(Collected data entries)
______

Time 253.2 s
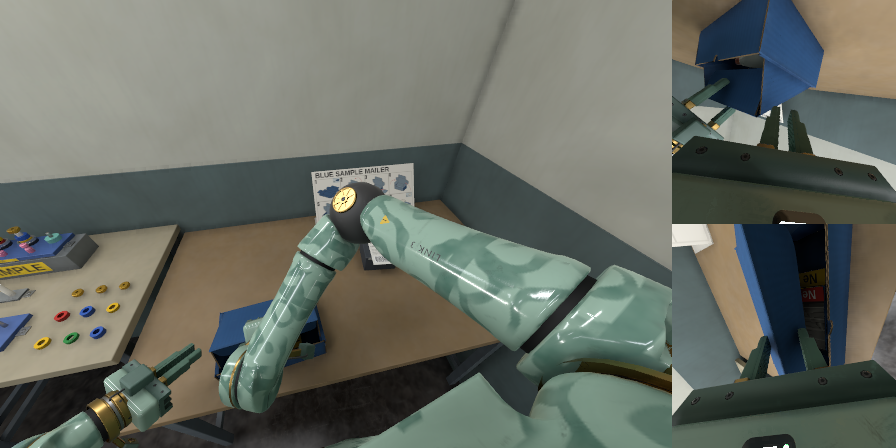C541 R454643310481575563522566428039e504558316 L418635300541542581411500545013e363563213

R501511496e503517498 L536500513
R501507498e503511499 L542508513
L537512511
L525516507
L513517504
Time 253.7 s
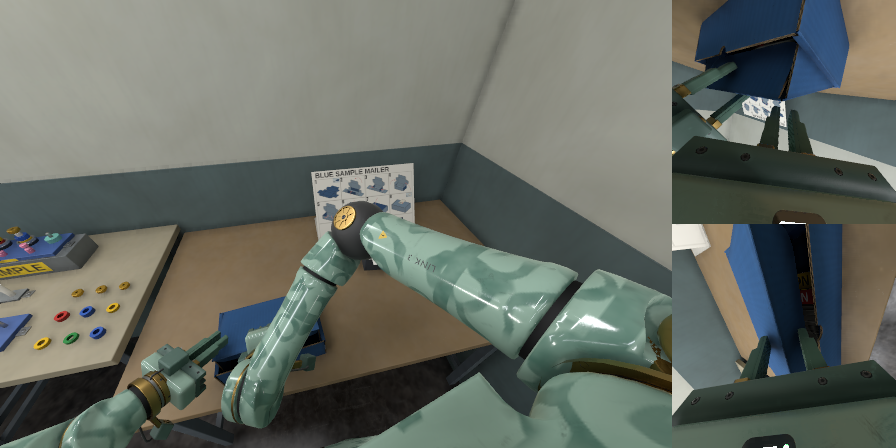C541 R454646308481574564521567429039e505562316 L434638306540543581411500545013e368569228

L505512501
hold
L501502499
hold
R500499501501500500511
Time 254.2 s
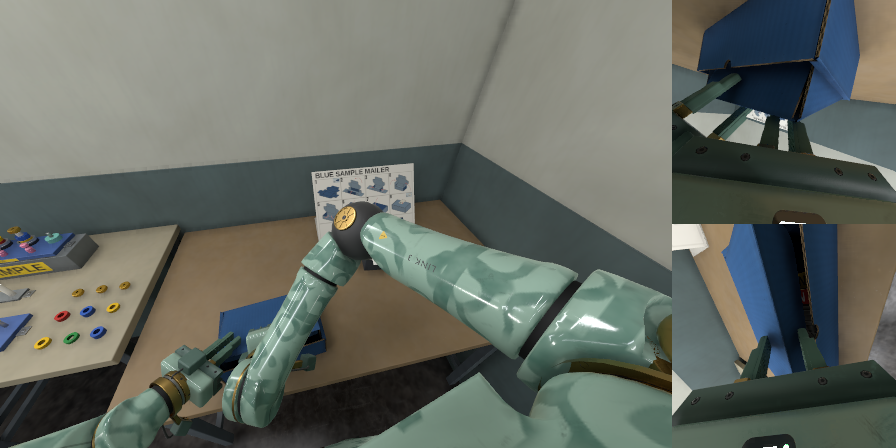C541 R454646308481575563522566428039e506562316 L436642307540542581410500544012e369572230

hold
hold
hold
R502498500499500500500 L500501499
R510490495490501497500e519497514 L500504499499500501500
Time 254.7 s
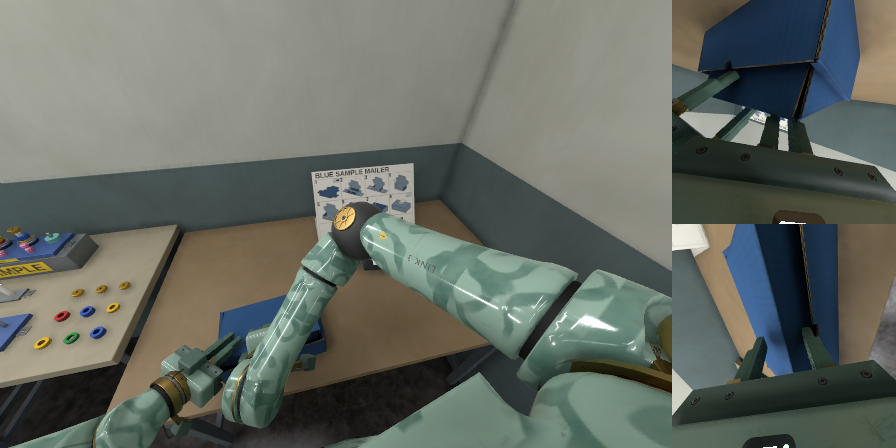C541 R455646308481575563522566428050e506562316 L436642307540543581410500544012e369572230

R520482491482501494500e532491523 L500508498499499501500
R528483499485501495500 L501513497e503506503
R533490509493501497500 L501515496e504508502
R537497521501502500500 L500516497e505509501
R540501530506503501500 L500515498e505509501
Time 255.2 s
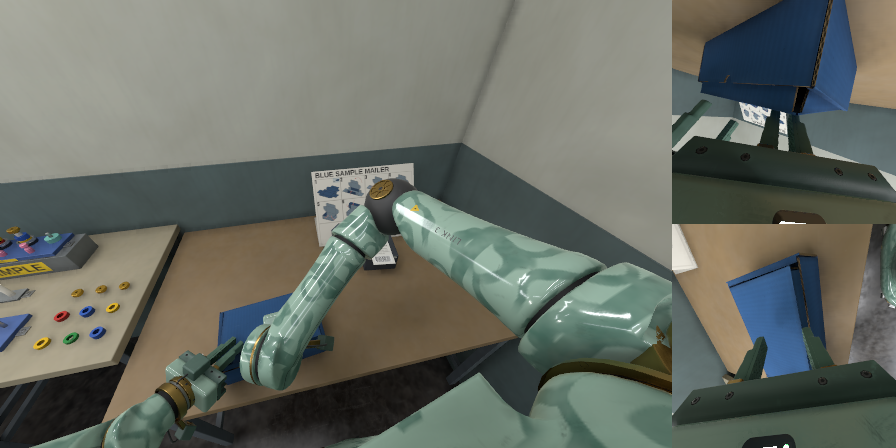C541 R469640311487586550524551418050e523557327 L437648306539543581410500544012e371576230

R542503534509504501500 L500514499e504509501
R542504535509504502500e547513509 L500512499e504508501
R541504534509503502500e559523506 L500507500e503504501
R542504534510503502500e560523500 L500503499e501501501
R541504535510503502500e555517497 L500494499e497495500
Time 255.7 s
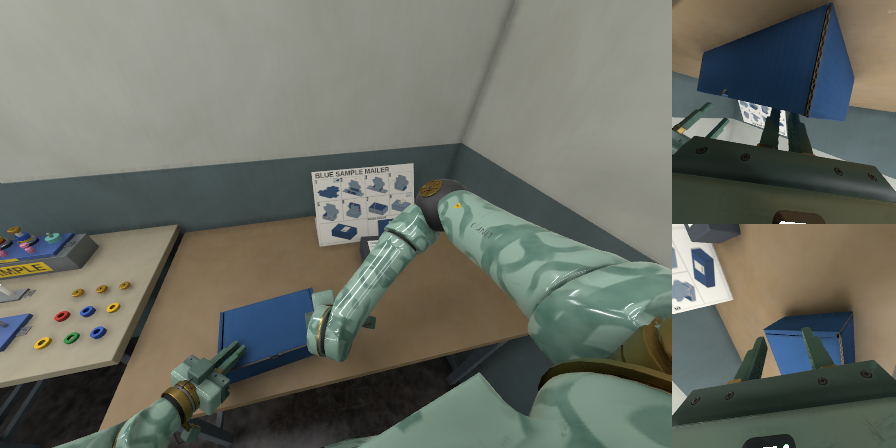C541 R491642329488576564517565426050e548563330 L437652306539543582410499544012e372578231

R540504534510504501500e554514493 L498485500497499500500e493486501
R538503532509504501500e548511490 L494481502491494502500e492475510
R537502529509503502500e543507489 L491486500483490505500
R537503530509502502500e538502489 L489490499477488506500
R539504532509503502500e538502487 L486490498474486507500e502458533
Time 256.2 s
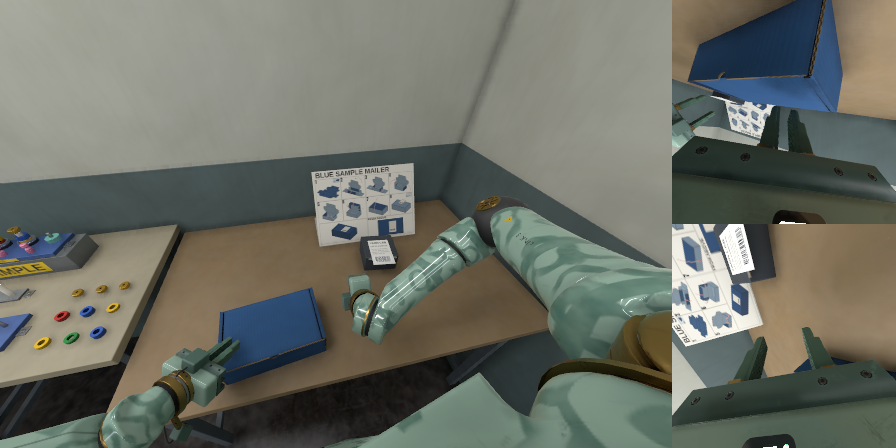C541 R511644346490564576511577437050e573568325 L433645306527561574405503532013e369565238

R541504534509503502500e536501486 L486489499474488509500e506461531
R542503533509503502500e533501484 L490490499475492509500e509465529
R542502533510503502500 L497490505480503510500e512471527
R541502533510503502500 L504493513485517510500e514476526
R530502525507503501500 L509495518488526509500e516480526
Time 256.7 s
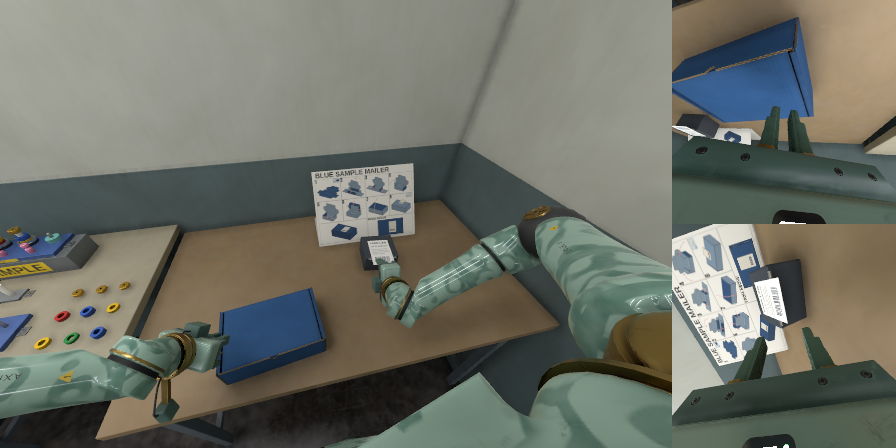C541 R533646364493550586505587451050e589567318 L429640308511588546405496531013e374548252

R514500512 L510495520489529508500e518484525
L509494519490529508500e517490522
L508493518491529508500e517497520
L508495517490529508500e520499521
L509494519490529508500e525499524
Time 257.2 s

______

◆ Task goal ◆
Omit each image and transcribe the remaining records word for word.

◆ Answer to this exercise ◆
Time 253.2 s
C541 R454643310481575563522566428039e504558316 L418635300541542581411500545013e363563213

R501511496e503517498 L536500513
R501507498e503511499 L542508513
L537512511
L525516507
L513517504
Time 253.7 s
C541 R454646308481574564521567429039e505562316 L434638306540543581411500545013e368569228

L505512501
hold
L501502499
hold
R500499501501500500511
Time 254.2 s
C541 R454646308481575563522566428039e506562316 L436642307540542581410500544012e369572230

hold
hold
hold
R502498500499500500500 L500501499
R510490495490501497500e519497514 L500504499499500501500
Time 254.7 s
C541 R455646308481575563522566428050e506562316 L436642307540543581410500544012e369572230

R520482491482501494500e532491523 L500508498499499501500
R528483499485501495500 L501513497e503506503
R533490509493501497500 L501515496e504508502
R537497521501502500500 L500516497e505509501
R540501530506503501500 L500515498e505509501
Time 255.2 s
C541 R469640311487586550524551418050e523557327 L437648306539543581410500544012e371576230

R542503534509504501500 L500514499e504509501
R542504535509504502500e547513509 L500512499e504508501
R541504534509503502500e559523506 L500507500e503504501
R542504534510503502500e560523500 L500503499e501501501
R541504535510503502500e555517497 L500494499e497495500
Time 255.7 s
C541 R491642329488576564517565426050e548563330 L437652306539543582410499544012e372578231

R540504534510504501500e554514493 L498485500497499500500e493486501
R538503532509504501500e548511490 L494481502491494502500e492475510
R537502529509503502500e543507489 L491486500483490505500
R537503530509502502500e538502489 L489490499477488506500
R539504532509503502500e538502487 L486490498474486507500e502458533
Time 256.2 s
C541 R511644346490564576511577437050e573568325 L433645306527561574405503532013e369565238

R541504534509503502500e536501486 L486489499474488509500e506461531
R542503533509503502500e533501484 L490490499475492509500e509465529
R542502533510503502500 L497490505480503510500e512471527
R541502533510503502500 L504493513485517510500e514476526
R530502525507503501500 L509495518488526509500e516480526
Time 256.7 s
C541 R533646364493550586505587451050e589567318 L429640308511588546405496531013e374548252

R514500512 L510495520489529508500e518484525
L509494519490529508500e517490522
L508493518491529508500e517497520
L508495517490529508500e520499521
L509494519490529508500e525499524
Time 257.2 s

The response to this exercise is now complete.